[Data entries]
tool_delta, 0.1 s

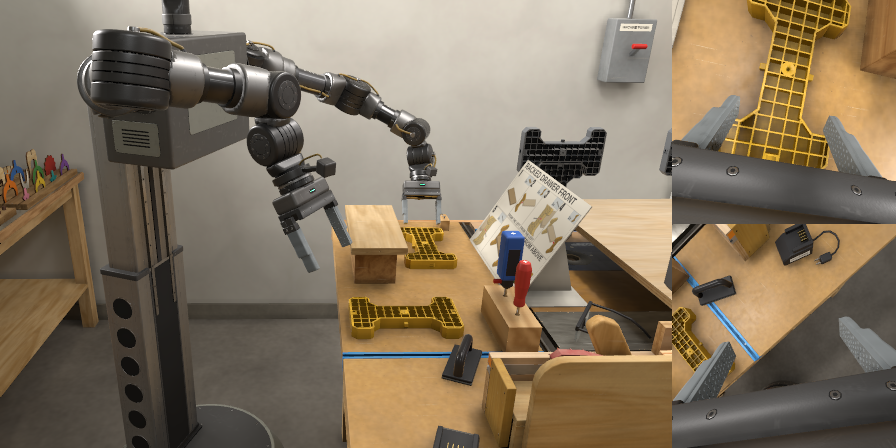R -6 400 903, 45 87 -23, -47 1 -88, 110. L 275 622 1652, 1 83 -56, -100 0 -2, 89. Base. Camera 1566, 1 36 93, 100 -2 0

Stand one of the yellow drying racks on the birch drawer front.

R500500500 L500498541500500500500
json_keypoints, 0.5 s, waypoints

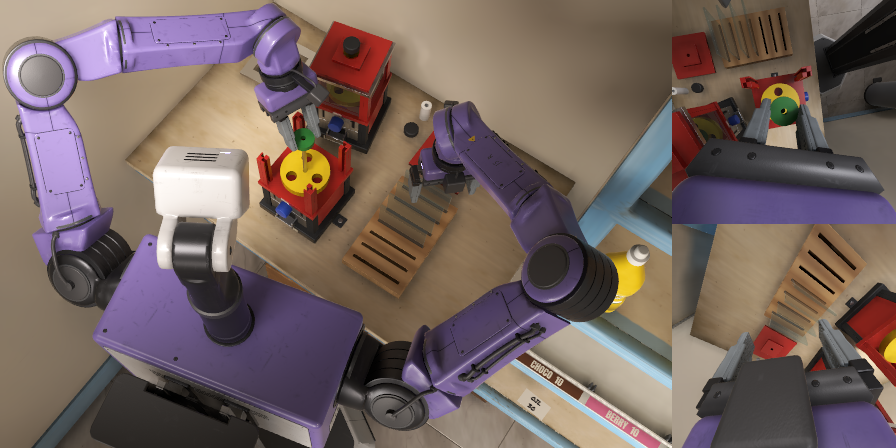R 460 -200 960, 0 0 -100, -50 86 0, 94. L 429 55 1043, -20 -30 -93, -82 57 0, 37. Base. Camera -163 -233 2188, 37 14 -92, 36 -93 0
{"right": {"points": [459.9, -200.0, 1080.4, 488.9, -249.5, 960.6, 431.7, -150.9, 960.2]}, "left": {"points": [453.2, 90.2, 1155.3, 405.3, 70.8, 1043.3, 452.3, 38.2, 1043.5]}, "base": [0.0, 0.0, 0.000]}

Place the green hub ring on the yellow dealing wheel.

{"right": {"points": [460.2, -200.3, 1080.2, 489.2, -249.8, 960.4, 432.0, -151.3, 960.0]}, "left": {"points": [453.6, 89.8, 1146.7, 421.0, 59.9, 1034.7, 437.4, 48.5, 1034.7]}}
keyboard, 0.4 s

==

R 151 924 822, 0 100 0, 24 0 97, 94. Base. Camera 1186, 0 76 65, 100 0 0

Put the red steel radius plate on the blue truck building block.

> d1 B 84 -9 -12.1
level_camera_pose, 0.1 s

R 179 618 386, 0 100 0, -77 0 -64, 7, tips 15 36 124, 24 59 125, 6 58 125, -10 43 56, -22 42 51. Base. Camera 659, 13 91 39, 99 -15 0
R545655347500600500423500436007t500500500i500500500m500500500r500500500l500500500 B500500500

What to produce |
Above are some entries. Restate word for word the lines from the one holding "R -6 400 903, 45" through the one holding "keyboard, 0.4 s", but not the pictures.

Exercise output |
R -6 400 903, 45 87 -23, -47 1 -88, 110. L 275 622 1652, 1 83 -56, -100 0 -2, 89. Base. Camera 1566, 1 36 93, 100 -2 0

Stand one of the yellow drying racks on the birch drawer front.

R500500500 L500498541500500500500
json_keypoints, 0.5 s, waypoints

R 460 -200 960, 0 0 -100, -50 86 0, 94. L 429 55 1043, -20 -30 -93, -82 57 0, 37. Base. Camera -163 -233 2188, 37 14 -92, 36 -93 0
{"right": {"points": [459.9, -200.0, 1080.4, 488.9, -249.5, 960.6, 431.7, -150.9, 960.2]}, "left": {"points": [453.2, 90.2, 1155.3, 405.3, 70.8, 1043.3, 452.3, 38.2, 1043.5]}, "base": [0.0, 0.0, 0.000]}

Place the green hub ring on the yellow dealing wheel.

{"right": {"points": [460.2, -200.3, 1080.2, 489.2, -249.8, 960.4, 432.0, -151.3, 960.0]}, "left": {"points": [453.6, 89.8, 1146.7, 421.0, 59.9, 1034.7, 437.4, 48.5, 1034.7]}}
keyboard, 0.4 s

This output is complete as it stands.